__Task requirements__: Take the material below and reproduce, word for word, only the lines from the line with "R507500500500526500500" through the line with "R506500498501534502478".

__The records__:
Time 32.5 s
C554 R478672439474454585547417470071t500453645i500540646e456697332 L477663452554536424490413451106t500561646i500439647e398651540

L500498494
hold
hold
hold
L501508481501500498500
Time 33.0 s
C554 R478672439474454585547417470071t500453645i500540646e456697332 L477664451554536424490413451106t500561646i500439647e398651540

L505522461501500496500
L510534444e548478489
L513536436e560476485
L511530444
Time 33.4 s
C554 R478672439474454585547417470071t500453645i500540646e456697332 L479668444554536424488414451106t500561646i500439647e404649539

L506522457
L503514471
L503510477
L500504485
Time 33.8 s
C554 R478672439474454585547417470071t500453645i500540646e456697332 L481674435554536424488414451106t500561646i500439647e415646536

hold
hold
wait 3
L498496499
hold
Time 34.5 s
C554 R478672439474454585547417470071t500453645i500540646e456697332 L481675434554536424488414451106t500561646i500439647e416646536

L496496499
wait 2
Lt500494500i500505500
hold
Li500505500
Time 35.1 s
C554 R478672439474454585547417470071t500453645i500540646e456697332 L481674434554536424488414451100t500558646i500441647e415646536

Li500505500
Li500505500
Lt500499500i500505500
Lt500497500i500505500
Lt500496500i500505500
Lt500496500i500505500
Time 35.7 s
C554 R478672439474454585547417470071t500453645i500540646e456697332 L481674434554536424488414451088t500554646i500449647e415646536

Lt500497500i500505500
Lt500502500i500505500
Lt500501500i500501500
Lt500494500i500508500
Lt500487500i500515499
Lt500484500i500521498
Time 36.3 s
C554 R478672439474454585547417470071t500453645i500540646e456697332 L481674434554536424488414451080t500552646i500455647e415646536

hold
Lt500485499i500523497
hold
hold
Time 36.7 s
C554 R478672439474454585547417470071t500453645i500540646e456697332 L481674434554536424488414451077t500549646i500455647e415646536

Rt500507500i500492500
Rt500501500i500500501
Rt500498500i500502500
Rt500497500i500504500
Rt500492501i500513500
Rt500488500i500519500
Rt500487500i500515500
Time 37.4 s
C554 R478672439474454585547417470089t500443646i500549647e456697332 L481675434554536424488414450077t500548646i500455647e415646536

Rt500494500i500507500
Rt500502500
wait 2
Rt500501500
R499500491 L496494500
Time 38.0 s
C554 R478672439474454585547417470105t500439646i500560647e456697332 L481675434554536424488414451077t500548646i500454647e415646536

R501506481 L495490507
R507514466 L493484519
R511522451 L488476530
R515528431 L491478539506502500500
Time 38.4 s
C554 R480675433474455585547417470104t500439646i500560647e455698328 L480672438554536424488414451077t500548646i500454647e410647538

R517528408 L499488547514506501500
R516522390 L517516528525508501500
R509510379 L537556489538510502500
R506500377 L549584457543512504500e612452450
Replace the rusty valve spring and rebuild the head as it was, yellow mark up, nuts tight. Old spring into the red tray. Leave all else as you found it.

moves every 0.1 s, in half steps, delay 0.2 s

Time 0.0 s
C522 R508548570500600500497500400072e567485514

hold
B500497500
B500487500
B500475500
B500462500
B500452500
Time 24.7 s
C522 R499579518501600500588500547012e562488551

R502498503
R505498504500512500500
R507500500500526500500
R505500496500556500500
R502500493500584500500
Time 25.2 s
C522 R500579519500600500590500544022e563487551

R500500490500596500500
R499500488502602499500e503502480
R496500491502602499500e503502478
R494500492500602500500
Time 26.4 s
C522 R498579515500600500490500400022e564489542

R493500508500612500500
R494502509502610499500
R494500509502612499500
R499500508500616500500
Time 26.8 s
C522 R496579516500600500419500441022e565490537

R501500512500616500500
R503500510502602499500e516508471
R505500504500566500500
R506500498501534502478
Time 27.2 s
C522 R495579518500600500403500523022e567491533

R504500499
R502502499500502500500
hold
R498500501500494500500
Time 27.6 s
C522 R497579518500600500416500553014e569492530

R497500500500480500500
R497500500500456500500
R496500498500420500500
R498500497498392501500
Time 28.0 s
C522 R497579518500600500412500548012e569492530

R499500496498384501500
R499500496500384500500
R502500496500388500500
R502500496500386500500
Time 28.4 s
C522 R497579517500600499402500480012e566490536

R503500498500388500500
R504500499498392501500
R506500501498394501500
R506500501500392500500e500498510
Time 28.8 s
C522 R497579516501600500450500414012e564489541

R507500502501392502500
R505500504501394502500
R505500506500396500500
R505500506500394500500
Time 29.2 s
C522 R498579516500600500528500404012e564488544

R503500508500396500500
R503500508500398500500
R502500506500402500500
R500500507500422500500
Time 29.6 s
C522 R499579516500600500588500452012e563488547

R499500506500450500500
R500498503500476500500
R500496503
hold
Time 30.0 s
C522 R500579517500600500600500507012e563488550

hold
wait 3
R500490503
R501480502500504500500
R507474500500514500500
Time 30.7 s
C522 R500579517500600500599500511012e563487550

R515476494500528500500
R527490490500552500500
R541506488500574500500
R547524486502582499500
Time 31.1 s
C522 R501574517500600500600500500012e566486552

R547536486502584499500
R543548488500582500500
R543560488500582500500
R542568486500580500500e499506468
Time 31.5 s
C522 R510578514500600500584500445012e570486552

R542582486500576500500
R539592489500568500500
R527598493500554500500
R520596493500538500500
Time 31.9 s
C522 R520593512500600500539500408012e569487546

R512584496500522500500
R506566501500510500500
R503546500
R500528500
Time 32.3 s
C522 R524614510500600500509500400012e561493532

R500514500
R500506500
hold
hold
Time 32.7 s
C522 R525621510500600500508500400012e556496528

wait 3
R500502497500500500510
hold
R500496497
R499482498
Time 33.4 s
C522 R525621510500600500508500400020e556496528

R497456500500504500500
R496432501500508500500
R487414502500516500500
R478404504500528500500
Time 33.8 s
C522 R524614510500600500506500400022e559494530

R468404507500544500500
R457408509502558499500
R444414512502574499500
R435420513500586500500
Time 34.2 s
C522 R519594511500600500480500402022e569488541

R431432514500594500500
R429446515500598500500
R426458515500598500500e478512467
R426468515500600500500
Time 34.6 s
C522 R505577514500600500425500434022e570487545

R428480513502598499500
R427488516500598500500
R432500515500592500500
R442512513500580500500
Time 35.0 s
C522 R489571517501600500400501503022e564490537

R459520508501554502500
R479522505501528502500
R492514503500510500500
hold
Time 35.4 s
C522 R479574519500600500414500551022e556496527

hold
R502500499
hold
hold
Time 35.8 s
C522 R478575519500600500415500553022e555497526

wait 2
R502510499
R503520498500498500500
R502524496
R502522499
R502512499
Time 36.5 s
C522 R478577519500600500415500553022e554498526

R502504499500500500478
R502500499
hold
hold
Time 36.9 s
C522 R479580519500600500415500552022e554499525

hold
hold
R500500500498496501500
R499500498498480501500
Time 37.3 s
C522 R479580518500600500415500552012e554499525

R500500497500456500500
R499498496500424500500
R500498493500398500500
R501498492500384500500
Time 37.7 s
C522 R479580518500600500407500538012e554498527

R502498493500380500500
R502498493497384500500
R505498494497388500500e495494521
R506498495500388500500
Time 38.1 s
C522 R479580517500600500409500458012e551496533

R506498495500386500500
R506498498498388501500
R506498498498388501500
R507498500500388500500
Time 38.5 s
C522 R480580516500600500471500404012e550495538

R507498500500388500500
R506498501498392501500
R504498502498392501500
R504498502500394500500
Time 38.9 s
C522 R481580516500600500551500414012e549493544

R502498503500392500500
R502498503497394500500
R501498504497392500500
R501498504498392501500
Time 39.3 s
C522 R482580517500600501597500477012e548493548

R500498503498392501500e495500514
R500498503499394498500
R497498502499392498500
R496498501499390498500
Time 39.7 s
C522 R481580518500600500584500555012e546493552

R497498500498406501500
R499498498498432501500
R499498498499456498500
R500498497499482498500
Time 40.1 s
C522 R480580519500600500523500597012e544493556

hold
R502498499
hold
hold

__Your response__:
R507500500500526500500
R505500496500556500500
R502500493500584500500
Time 25.2 s
C522 R500579519500600500590500544022e563487551

R500500490500596500500
R499500488502602499500e503502480
R496500491502602499500e503502478
R494500492500602500500
Time 26.4 s
C522 R498579515500600500490500400022e564489542

R493500508500612500500
R494502509502610499500
R494500509502612499500
R499500508500616500500
Time 26.8 s
C522 R496579516500600500419500441022e565490537

R501500512500616500500
R503500510502602499500e516508471
R505500504500566500500
R506500498501534502478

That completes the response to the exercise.